The Nigerian military remains on course to defeat the radical Islamic group Boko Haram by Abuja’s self-imposed deadline of the end of the December, President Muhammadu Buhari’s official spokesman told Newsweek on Thursday, despite apparent dissent by a senior military official.
“Twenty-four hours ago, the head of the Nigerian Army, General Buratai, reaffirmed the commitment of the government to achieving the deadline,” Shehu says by phone from the Nigerian capital, in reference to a speech Buratai gave in Borno on Wednesday. “That is the official government position.”
Shehu’s comments come after Air Commodore Yusuf Anas of the Abuja-based Center for Crisis Communication, cited as a Nigerian government spokesman by the Associated Press, said that the Nigerian military would not be able to meet the December deadline.
Anas broke with the government’s stance on the fight against Boko Haram, warning that the deadline “may be unrealistic” and saying Nigerians should not regard December as a “sacrosanct date when all suicide bombings will end.”

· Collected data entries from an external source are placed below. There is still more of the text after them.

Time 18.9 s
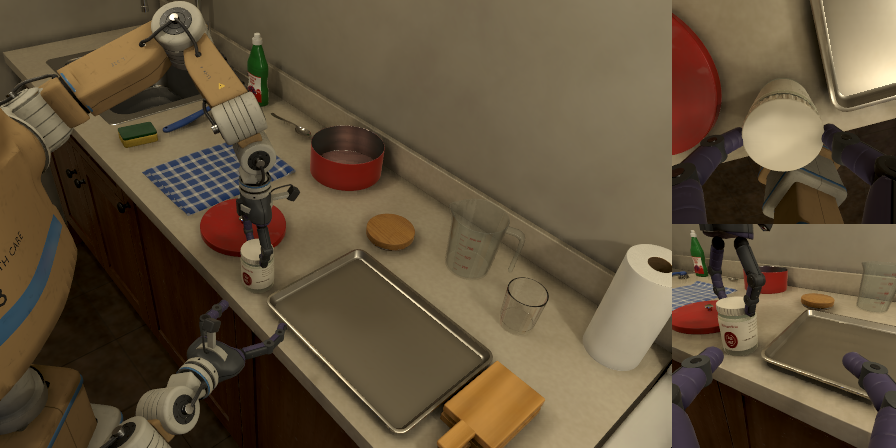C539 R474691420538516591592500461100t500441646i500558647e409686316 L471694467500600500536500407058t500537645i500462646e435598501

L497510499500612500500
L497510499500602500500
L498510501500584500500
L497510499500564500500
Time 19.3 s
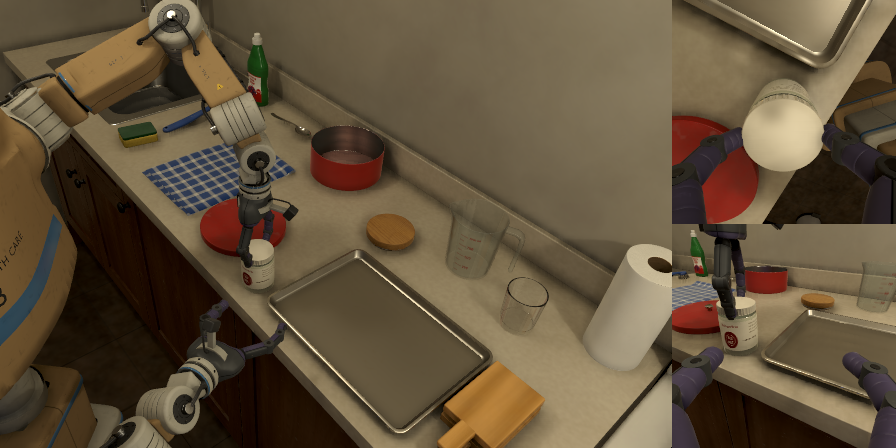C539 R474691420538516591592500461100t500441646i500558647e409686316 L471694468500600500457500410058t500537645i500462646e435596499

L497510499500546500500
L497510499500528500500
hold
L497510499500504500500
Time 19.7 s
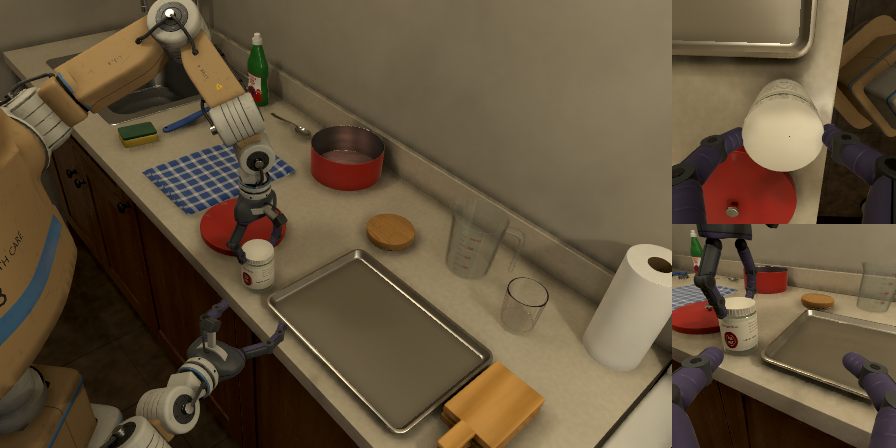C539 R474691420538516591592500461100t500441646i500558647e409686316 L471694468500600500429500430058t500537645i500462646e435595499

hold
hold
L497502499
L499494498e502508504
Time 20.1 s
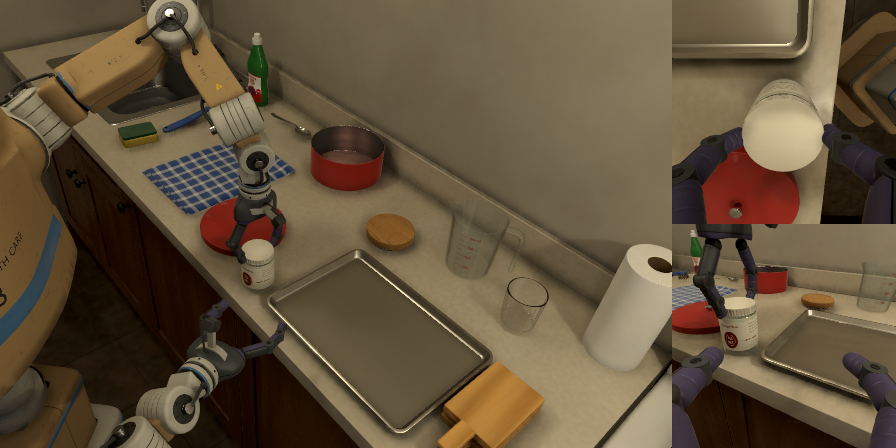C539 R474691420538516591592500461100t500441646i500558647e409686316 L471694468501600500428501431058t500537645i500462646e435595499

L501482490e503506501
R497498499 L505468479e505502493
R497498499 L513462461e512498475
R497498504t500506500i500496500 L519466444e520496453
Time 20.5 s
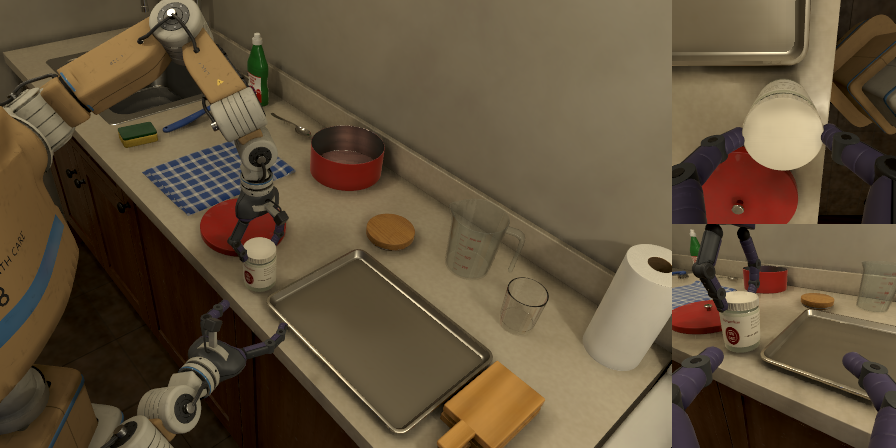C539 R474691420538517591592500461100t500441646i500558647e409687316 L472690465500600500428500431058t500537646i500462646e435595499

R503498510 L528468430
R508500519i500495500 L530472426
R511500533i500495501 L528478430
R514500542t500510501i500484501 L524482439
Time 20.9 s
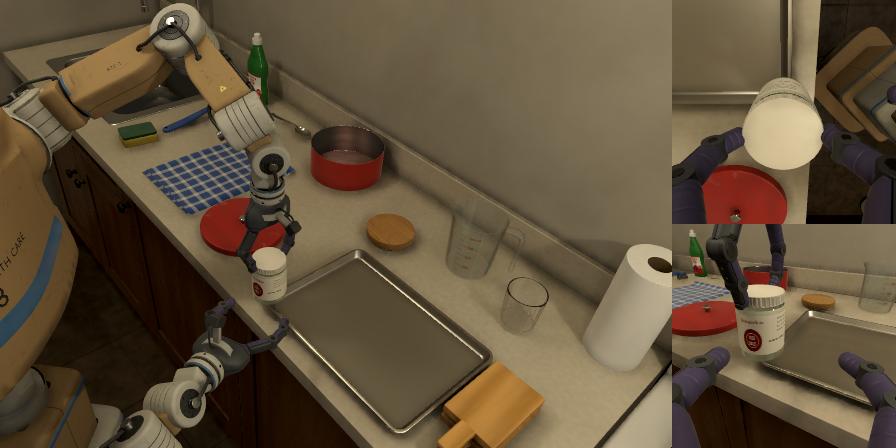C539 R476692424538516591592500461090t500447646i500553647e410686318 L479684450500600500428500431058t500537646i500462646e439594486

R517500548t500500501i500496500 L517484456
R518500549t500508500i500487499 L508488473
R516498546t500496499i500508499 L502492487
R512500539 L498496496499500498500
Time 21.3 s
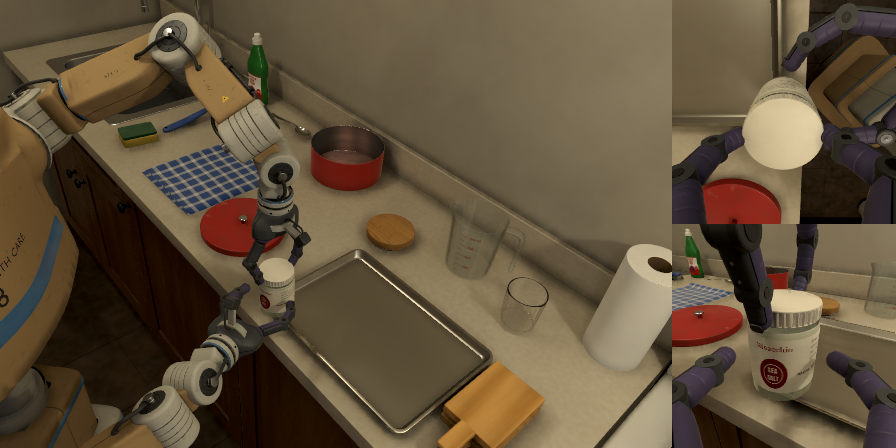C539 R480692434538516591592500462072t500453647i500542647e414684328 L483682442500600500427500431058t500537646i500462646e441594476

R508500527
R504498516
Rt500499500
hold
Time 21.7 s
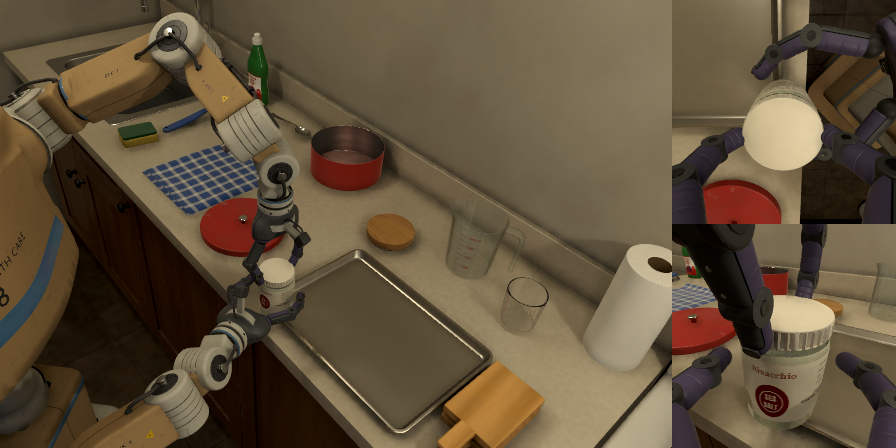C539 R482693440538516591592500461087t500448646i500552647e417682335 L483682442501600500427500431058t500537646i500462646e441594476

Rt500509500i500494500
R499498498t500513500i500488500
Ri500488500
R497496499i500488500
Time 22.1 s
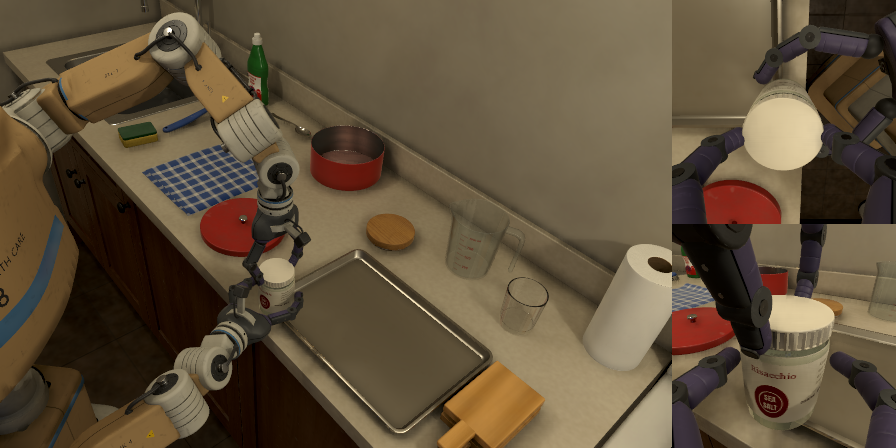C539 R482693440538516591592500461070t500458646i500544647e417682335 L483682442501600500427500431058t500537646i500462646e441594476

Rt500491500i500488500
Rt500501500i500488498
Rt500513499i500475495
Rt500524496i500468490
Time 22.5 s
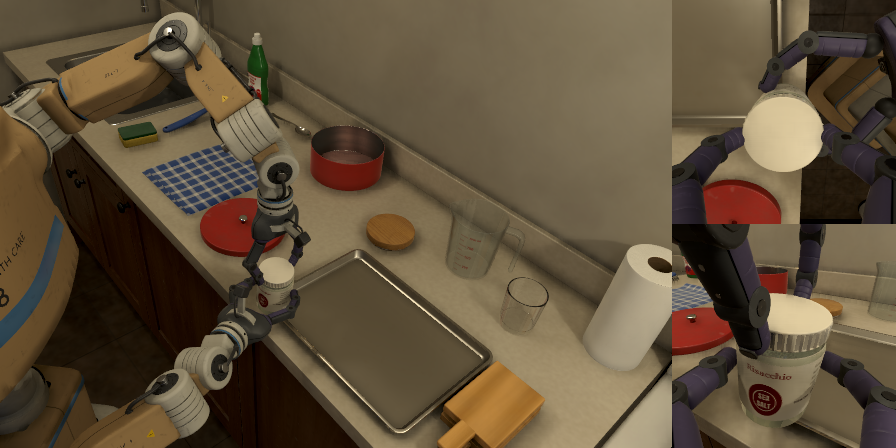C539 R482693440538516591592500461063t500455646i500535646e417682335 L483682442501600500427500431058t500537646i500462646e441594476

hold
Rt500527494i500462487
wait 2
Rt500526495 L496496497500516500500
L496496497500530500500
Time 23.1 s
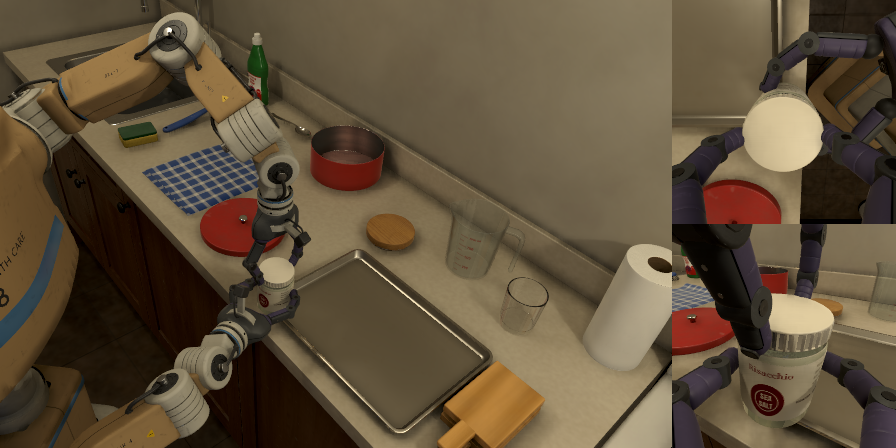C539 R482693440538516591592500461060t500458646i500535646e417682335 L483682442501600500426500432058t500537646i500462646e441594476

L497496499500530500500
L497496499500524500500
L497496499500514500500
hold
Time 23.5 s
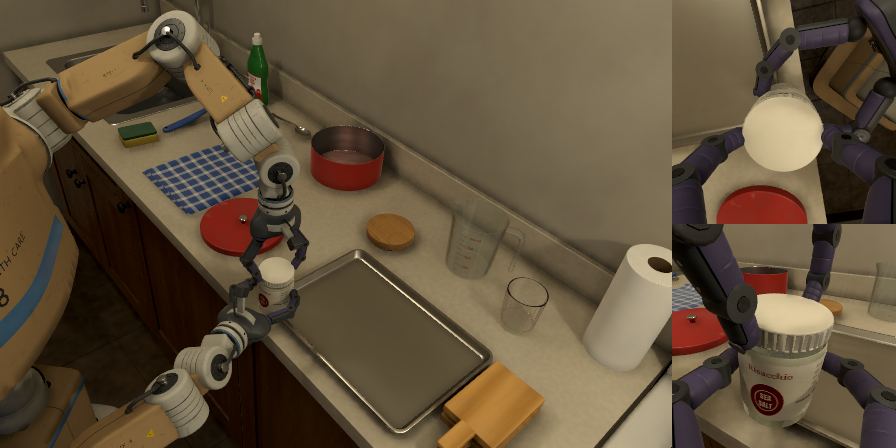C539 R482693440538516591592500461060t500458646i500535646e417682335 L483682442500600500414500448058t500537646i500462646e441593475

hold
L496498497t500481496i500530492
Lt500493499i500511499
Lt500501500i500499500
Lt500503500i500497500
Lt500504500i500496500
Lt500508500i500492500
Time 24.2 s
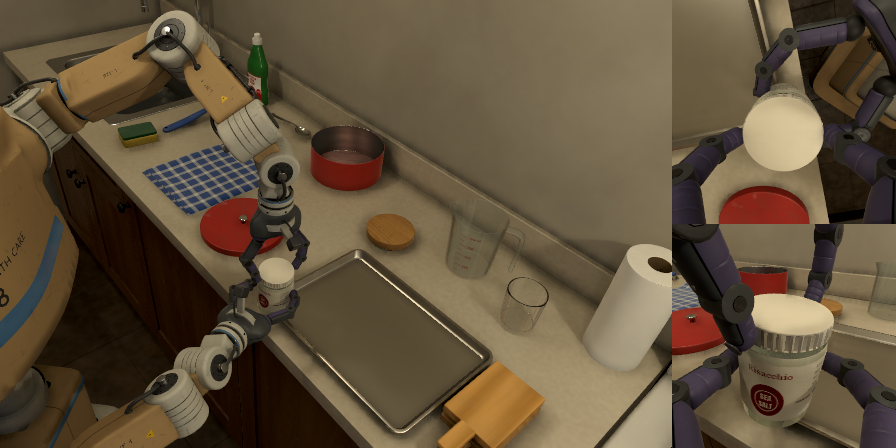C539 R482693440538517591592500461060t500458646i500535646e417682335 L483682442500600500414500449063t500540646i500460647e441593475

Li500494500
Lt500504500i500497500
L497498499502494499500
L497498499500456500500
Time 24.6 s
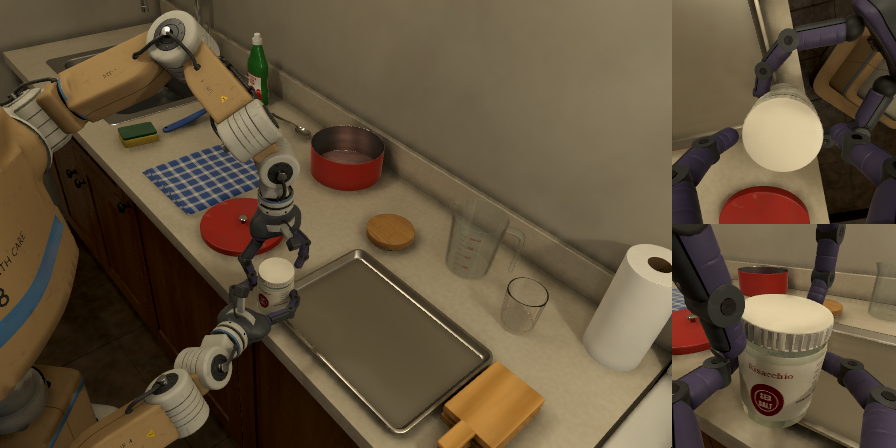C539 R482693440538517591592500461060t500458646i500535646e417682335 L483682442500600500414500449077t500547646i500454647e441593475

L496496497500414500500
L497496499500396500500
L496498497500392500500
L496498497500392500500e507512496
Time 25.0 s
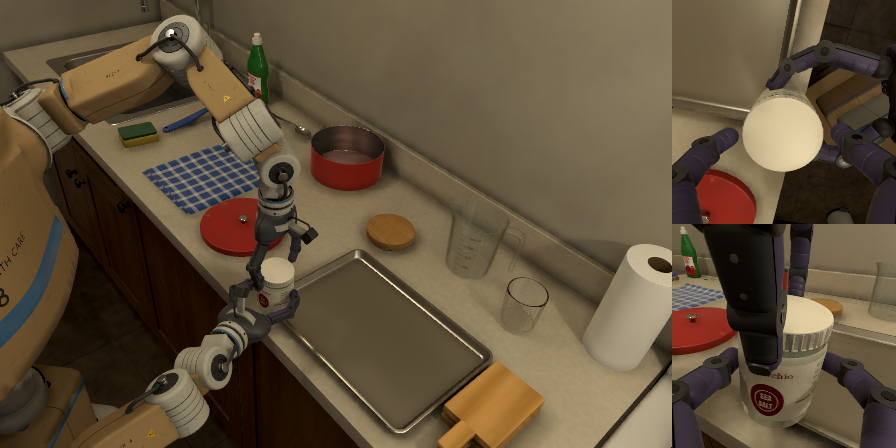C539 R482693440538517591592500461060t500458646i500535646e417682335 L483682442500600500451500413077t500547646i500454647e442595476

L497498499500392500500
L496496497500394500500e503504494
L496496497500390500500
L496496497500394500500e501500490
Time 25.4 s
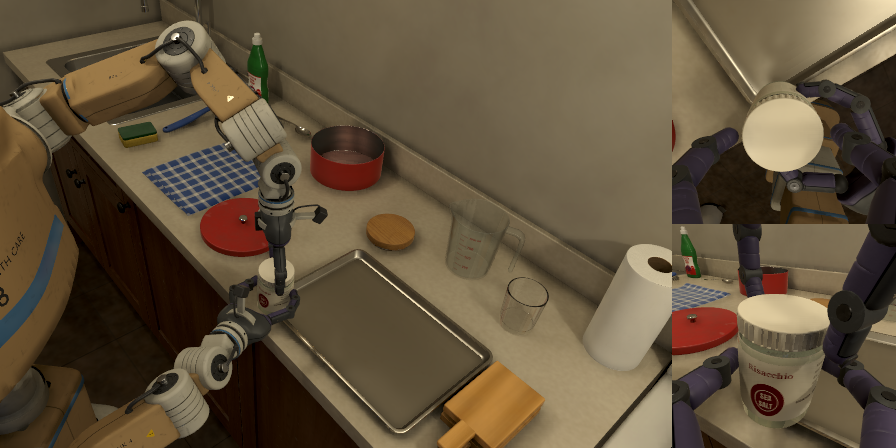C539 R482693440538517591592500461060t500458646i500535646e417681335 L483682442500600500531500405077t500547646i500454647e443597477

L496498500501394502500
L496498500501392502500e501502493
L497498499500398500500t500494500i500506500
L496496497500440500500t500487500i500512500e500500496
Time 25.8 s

Anas told the AP: “The timeline on when to stop the insurgents from activating sleeper cells and detonating bombs into soft targets in any part of the country, especially in the frontline states, is therefore not tenable.”
But Shehu says Anas does not represent the government and can’t speak to its policies regarding the fight against Boko Haram.
“Air Commodore Anas does not work for the Nigerian government, the center which he said that from does not speak for the Nigerian government, but he is entitled to his own opinion on the matter,” Shehu adds.
In contrast with Anas’ opinion of what would constitute a defeat of the militant group by December, Shehu says the government’s definition of victory does not include stopping the group’s deadly suicide bombings across the country’s northern regions.
“[The group’s defeat] will mean that they will no longer hold any territory claiming to be their own,” Shehu says. “They will no longer be able to launch the kind of attacks that would allow them to seize land.”
But, he warns, “to say that there would be no more terror activities, it’s like promising a given society that there would be no more crime. It doesn’t happen anywhere.”